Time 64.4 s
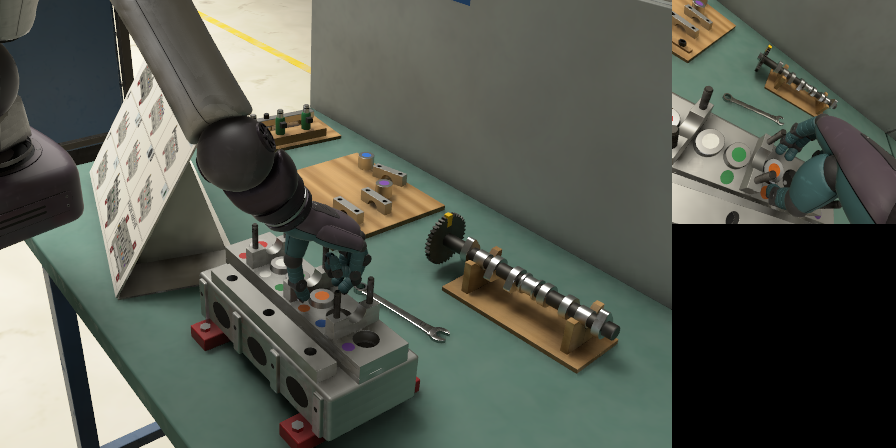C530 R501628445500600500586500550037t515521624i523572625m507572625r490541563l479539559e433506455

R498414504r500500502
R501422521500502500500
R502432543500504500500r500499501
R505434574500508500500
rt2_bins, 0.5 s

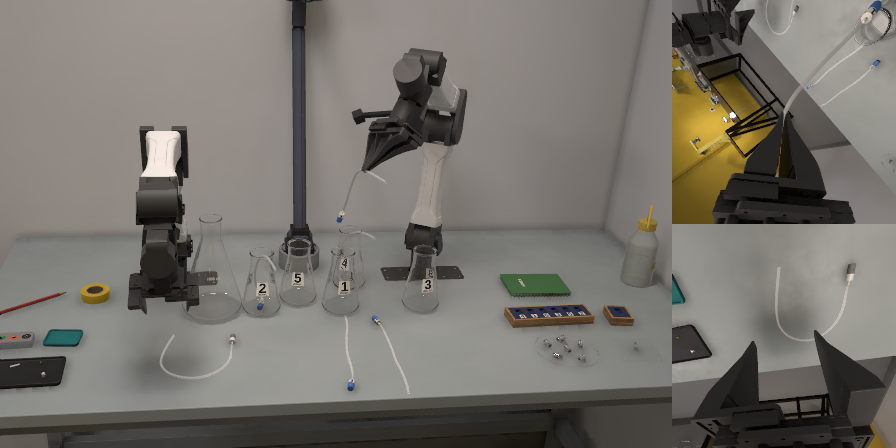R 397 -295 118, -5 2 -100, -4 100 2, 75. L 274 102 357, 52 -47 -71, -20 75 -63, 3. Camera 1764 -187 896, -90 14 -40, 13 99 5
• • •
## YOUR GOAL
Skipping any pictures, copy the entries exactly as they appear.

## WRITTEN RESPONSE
Time 64.4 s
C530 R501628445500600500586500550037t515521624i523572625m507572625r490541563l479539559e433506455

R498414504r500500502
R501422521500502500500
R502432543500504500500r500499501
R505434574500508500500
rt2_bins, 0.5 s

R 397 -295 118, -5 2 -100, -4 100 2, 75. L 274 102 357, 52 -47 -71, -20 75 -63, 3. Camera 1764 -187 896, -90 14 -40, 13 99 5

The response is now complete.